CTA-based detection of intracranial aneurysms can be time consuming and challenging and shows a large variability among physicians, especially for small aneurysms. They present a highly variable interrater agreement depending on various factors, e.g., localization and subspecialty training, hence resulting in a lower detection rate than larger aneurysms even for experienced clinicians13,14. In this study, we aimed to overcome these limitations by establishing a robust reference standard based on review of CTA scans and reports by three readers as well as availability of DSA in the majority of patients to find aneurysms potentially not been described in the initial CTA report.

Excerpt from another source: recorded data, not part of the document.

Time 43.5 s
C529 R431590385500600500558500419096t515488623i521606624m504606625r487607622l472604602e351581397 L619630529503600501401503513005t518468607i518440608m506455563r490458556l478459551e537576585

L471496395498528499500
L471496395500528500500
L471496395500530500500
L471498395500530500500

As proof of concept, the results of this study indicate that deep learning is able to provide sufficient detection of aneurysms in aSAH, especially of larger ones, which are bearing the highest risk of rupture24,25,26. With an overall detection rate of 82%, the DLM enables detection rates comparable to a human reader (e.g., sensitivity 83% for UIAs > 3 mm in the study by Park et al.10). In this context, the DLM may provide support to physicians that lack concentration due to fatigue or lack of training. This is important in the setting of aSAH if the treating physician detects one aneurysm, preferably the one causing the bleeding, but potentially misses a second aneurysm caused by decreased concentration due to the “satisfaction of search” phenomenon16,29,30. Nevertheless, the DLM should be further improved to achieve 100% detection sensitivity, which is required to guarantee patient safety in aSAH.

Limitations

Besides its retrospective design, our study has a few limitations. Although scans from five different CT scanners were included in this study, 91% were acquired using the iCT, hence the true performance of the DLM on CTA images acquired on different scanners besides the iCT is unknown and the evaluation of generalizability is limited. This limitation should be addressed in future studies. Being a single-center study, only two scans were included from referring institutions, therefore a multi-center study investigating the performance of the DLM on other CT scanners using different protocols should be conducted. Further, we did not include previously treated aneurysms; hence, the detection performance in these patients (with additional artifacts potentially impeding detection) still needs to be investigated.

Conclusions

In conclusion, we developed a DLM able to provide sufficient detection of aneurysms in aSAH with almost 100% sensitivity for aneurysms > 100 mm3 (~ mean diameter of 6 mm). Furthermore, high volumetric correlation to human segmentations and a low number of FPs/scan were obtained. Confounders such as cerebral circulation and bleeding severity did not significantly affect the performance of the DLM. Additional training is required to increase sensitivity for smaller aneurysms; however, the DLM may already be of assistance to treating physicians by providing automated detection of aneurysms in aSAH.